Il est tout de même bien triste de voir que les économistes de gauche, qu’a priori on estime plus libérés du carcan de l’idéologie capitaliste que ceux du camp adverse, sont tout aussi incapables de pousser leur raisonnement jusqu’à conclure : puisque les moyens existent de faire faire par les machines les travaux pénibles, il faut inventer un système économique qui permette aux hommes ainsi libérés d’en profiter ! Partout on cherche à inventer, à innover, partout on veut que l’imagination prenne le pouvoir... sauf en économie ! Comme le souligne M. Bosquet, les économistes du P.C.F. formés à l’INSEE et dans les Grandes Écoles sont tout aussi technocrates que les autres et nous nous posons avec lui, mais aussi à propos de lui-même, la question : ne serait-ce pas précisément leur formation économique qui les égare ? M. Bosquet soulève ensuite un autre problème : si l’on donne du jour au lendemain aux pauvres les moyens d’acheter plus, leur demande, sur le marché, ne correspondra pas à la production préparée pour les riches.

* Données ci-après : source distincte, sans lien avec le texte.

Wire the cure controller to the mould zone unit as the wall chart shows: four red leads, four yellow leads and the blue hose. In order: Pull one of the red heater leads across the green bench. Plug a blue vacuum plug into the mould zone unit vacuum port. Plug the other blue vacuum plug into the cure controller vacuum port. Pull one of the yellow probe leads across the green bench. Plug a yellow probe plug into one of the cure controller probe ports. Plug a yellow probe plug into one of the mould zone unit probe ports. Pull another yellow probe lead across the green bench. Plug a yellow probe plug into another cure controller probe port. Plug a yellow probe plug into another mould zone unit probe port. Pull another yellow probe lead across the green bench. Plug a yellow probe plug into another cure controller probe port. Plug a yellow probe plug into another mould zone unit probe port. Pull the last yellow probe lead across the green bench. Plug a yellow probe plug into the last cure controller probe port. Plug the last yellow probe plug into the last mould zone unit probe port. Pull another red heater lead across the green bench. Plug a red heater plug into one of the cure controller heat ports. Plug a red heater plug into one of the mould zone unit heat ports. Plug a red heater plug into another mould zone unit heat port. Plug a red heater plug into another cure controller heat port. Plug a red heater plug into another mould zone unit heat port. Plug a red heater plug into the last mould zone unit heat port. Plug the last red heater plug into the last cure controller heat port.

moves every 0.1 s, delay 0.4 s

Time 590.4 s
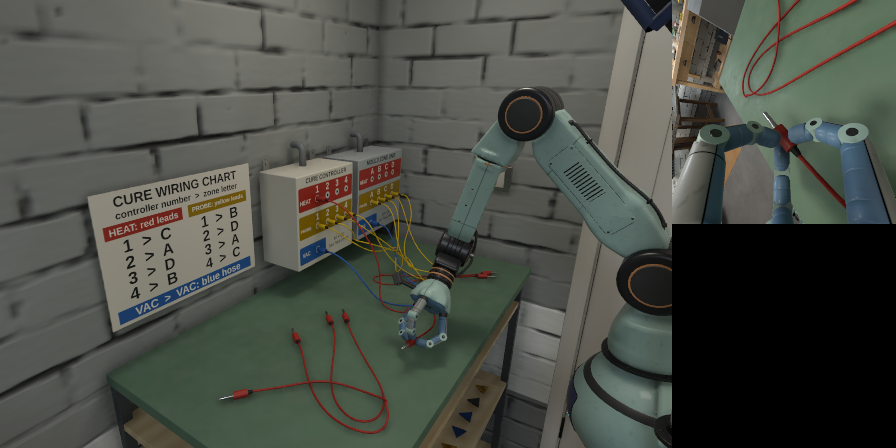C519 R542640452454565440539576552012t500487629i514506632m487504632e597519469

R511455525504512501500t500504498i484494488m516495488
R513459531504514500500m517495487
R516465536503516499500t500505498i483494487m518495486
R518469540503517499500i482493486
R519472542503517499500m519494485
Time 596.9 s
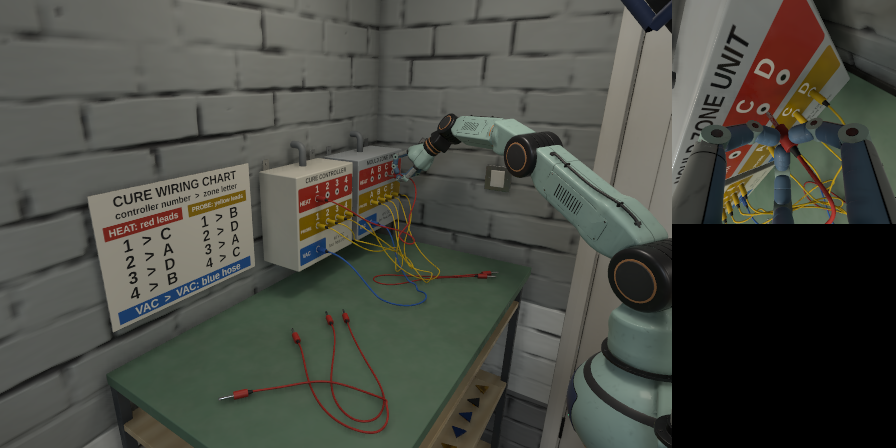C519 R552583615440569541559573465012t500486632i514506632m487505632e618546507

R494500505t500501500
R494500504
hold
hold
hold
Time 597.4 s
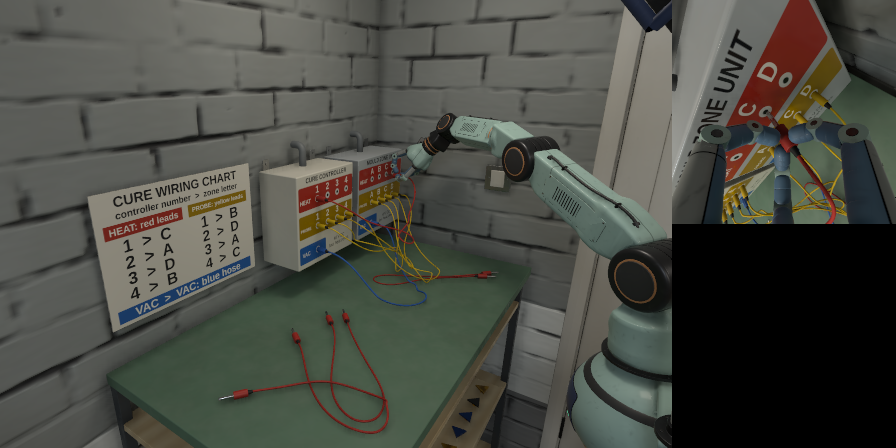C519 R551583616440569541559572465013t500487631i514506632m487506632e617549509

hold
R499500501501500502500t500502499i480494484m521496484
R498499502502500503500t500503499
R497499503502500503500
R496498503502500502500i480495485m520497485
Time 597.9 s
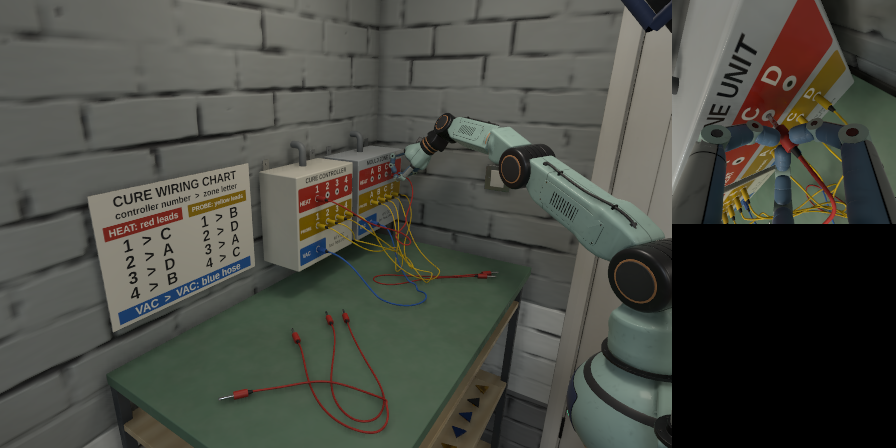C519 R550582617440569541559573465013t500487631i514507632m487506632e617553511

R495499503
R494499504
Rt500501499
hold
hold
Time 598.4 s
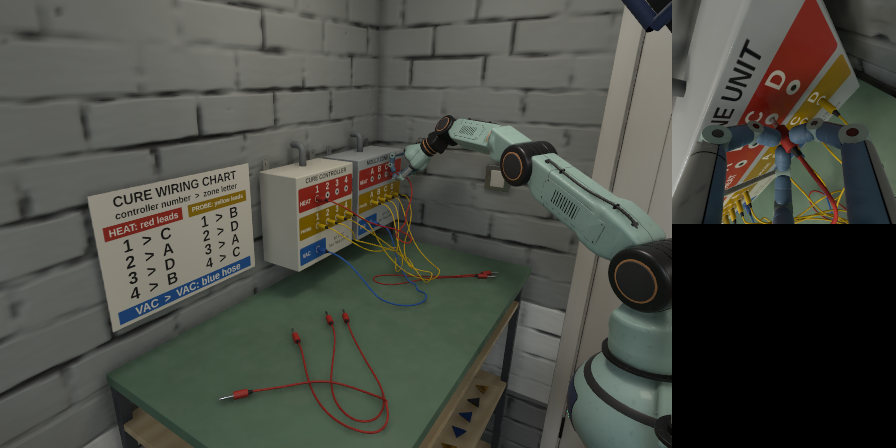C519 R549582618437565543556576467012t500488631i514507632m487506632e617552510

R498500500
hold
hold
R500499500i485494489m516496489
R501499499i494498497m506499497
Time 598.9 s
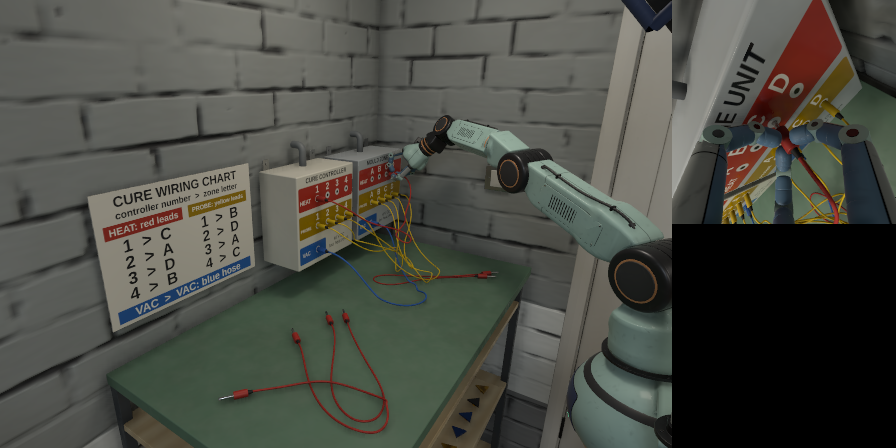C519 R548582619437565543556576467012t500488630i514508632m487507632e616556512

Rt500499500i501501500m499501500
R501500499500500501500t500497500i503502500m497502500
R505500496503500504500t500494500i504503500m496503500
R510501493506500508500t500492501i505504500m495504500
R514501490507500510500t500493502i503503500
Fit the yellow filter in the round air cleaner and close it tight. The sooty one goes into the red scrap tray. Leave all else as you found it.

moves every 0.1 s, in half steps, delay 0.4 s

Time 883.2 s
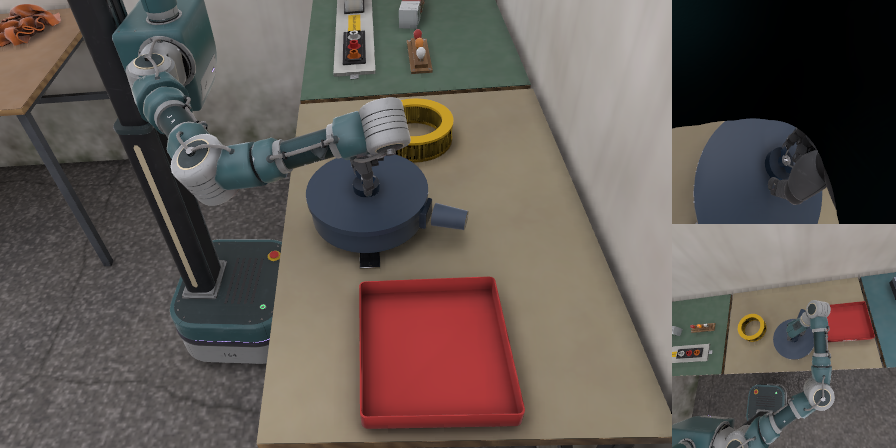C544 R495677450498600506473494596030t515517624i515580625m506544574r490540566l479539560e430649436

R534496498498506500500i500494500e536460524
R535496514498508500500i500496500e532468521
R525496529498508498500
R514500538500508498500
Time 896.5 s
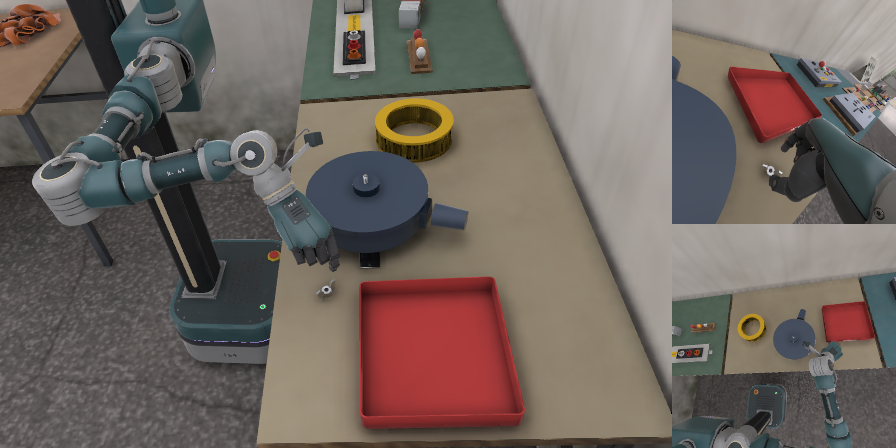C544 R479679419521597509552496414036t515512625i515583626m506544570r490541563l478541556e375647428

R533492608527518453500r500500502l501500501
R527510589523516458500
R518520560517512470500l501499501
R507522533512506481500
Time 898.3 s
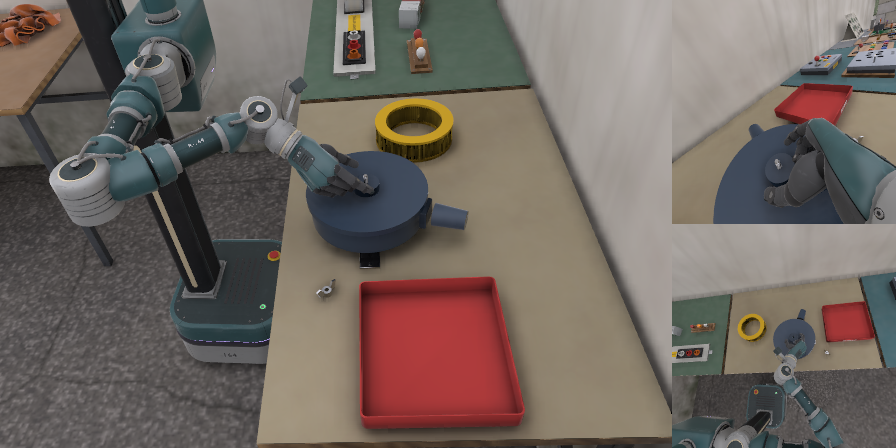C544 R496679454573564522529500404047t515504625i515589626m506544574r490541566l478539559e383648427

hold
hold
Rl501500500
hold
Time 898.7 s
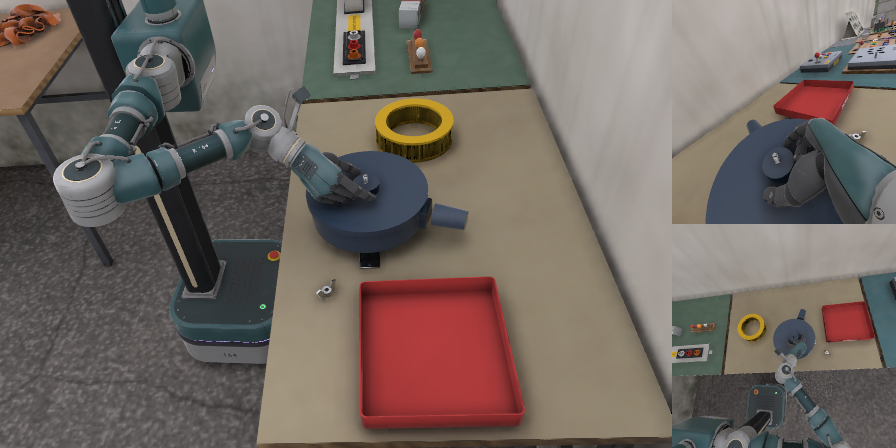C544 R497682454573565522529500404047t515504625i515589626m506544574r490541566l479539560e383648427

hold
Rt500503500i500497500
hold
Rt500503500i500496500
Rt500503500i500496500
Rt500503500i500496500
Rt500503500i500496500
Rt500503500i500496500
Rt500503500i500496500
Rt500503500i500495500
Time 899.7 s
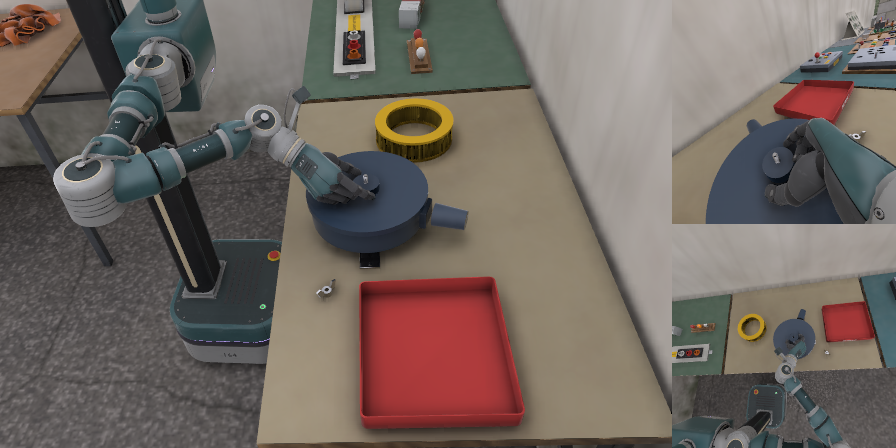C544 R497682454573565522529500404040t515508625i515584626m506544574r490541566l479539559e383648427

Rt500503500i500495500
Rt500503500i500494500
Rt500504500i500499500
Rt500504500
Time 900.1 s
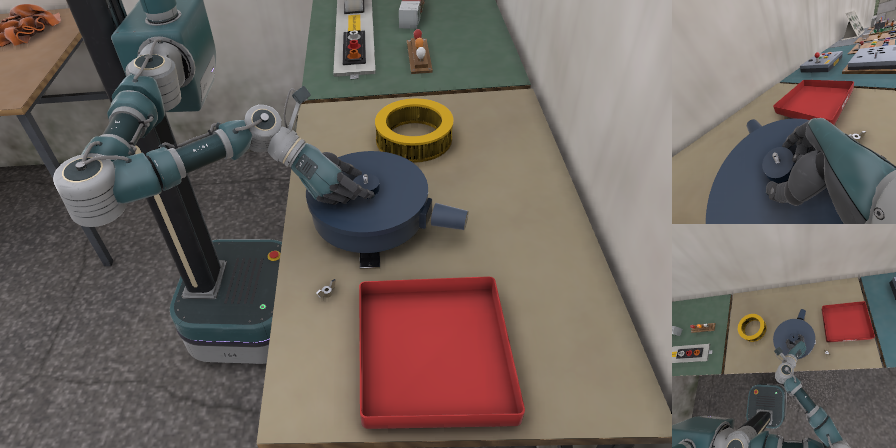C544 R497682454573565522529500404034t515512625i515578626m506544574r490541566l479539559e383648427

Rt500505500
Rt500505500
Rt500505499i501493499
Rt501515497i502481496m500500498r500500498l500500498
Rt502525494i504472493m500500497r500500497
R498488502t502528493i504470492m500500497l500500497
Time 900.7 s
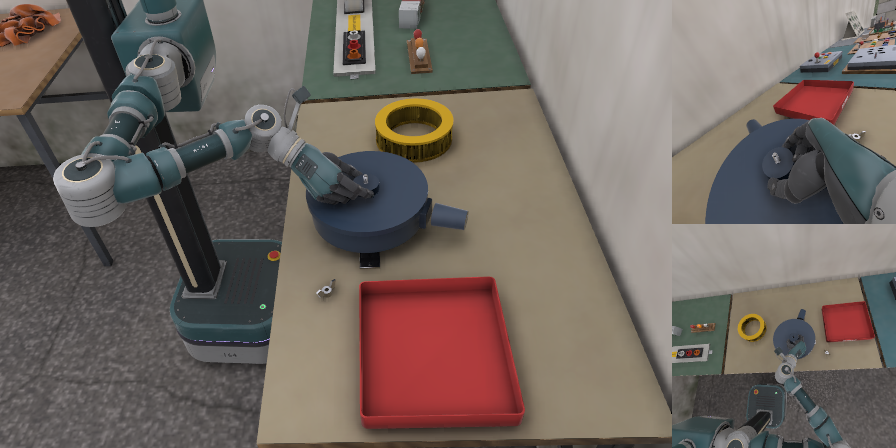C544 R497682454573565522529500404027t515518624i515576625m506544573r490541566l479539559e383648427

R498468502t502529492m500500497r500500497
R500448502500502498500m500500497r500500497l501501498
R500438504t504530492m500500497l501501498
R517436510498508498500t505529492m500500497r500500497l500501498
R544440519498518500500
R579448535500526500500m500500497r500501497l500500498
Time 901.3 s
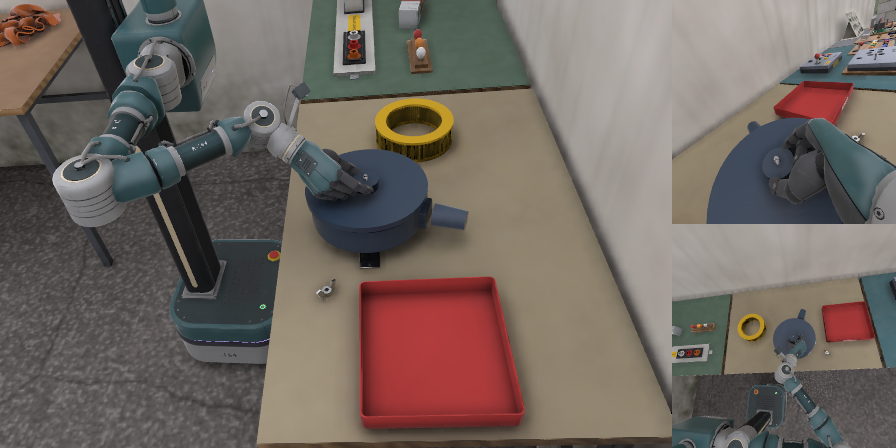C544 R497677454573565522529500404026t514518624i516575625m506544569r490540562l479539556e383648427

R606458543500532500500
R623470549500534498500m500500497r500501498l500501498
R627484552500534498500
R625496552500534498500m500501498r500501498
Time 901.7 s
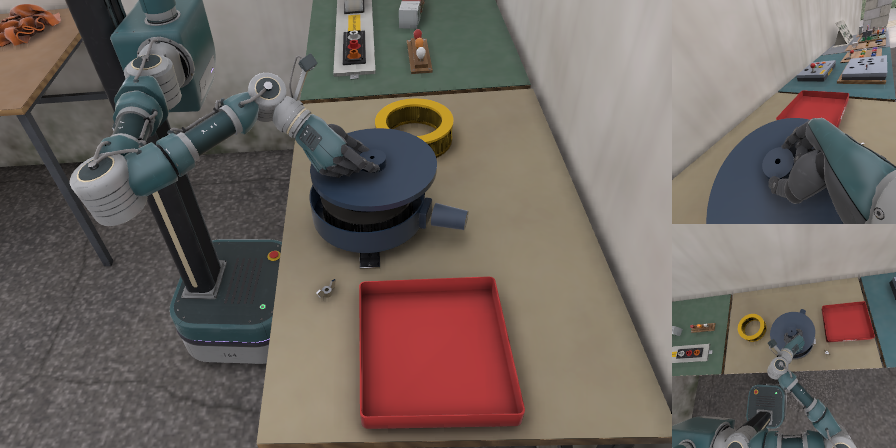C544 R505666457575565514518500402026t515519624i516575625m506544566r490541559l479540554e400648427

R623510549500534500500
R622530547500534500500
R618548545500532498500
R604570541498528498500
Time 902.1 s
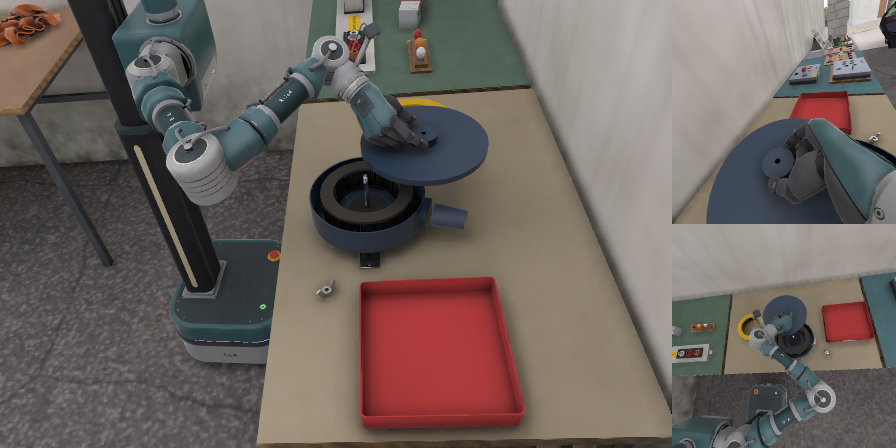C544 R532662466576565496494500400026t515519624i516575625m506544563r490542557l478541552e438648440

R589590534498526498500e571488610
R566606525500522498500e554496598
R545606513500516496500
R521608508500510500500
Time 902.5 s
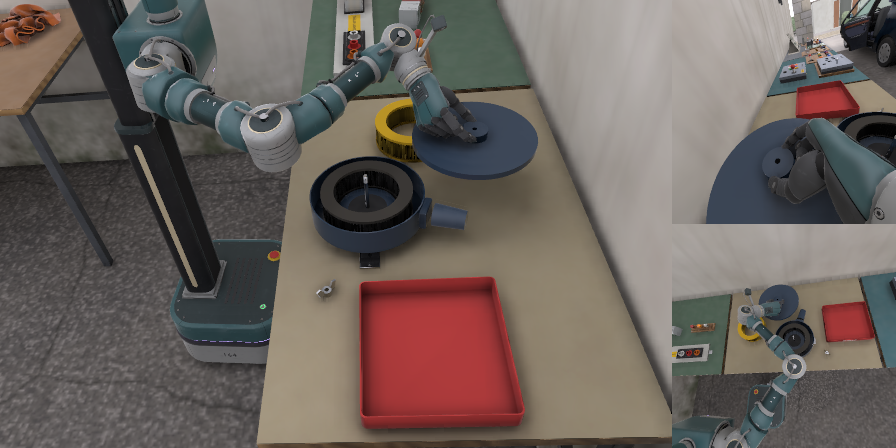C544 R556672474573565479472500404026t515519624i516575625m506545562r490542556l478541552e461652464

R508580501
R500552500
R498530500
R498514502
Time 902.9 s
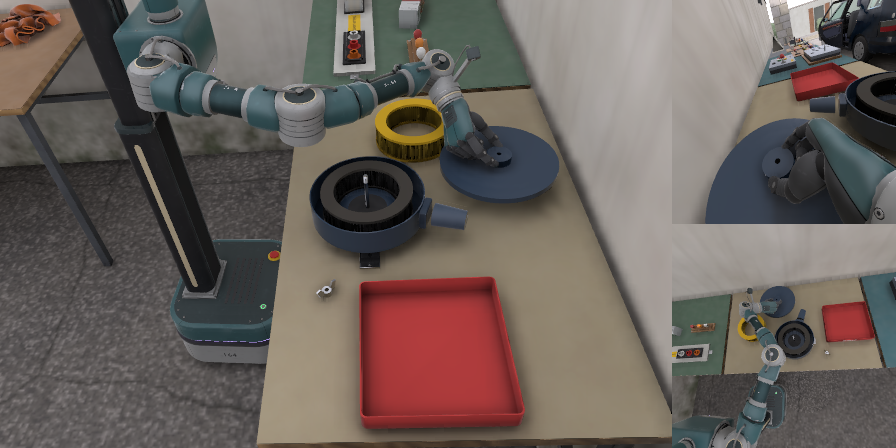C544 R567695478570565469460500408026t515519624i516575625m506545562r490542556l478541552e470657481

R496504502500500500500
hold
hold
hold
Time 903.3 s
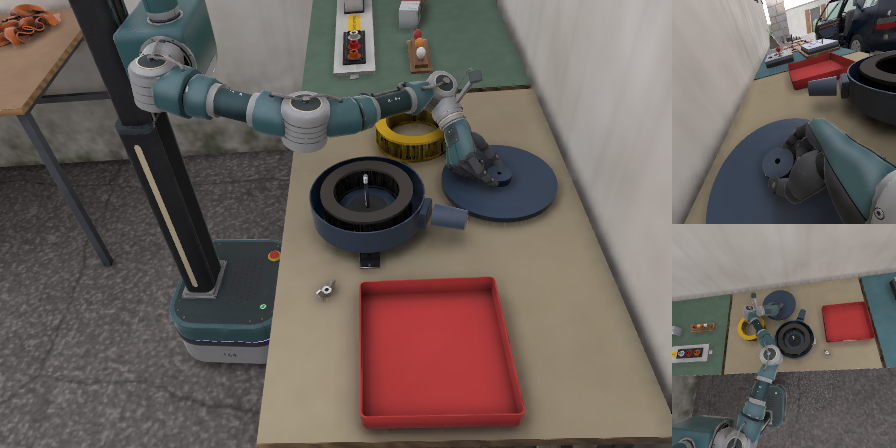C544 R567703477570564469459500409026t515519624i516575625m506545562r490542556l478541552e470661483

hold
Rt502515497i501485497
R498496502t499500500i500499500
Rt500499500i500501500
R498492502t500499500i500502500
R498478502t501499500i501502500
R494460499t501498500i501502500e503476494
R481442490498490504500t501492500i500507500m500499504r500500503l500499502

Voilà une remarque judicieuse. Quel dommage que son auteur ne soit pas allé jusqu’à chercher la cause de cet écueil qu’il dénonce : l’économie capitaliste fonctionne pour satisfaire les seuls besoins soLVABLES, elle n’est donc pas faite pour satisfaire ceux des pauvres. C’est bien pour cela qu’elle ne peut pas être équitable. Ses structures l’en empêchent. C’est bien en cela que démocratie et capitalisme sont incompatibles. Et c’est pourquoi, Monsieur Bosquet, il ne peut pas y avoir de vrai socialisme sans changement des principes mêmes du système économique.

La question est clairement posée : la gauche est- elle prête à l’entendre ?


Non, la gauche n’était pas prête à l’entendre puisque, trente ans après, elle ne l’entend toujours pas. Par contre Michel Bosquet devenu André Gorz avouait récemment au téléphone qu’il avait encore cette apostrophe en mémoire.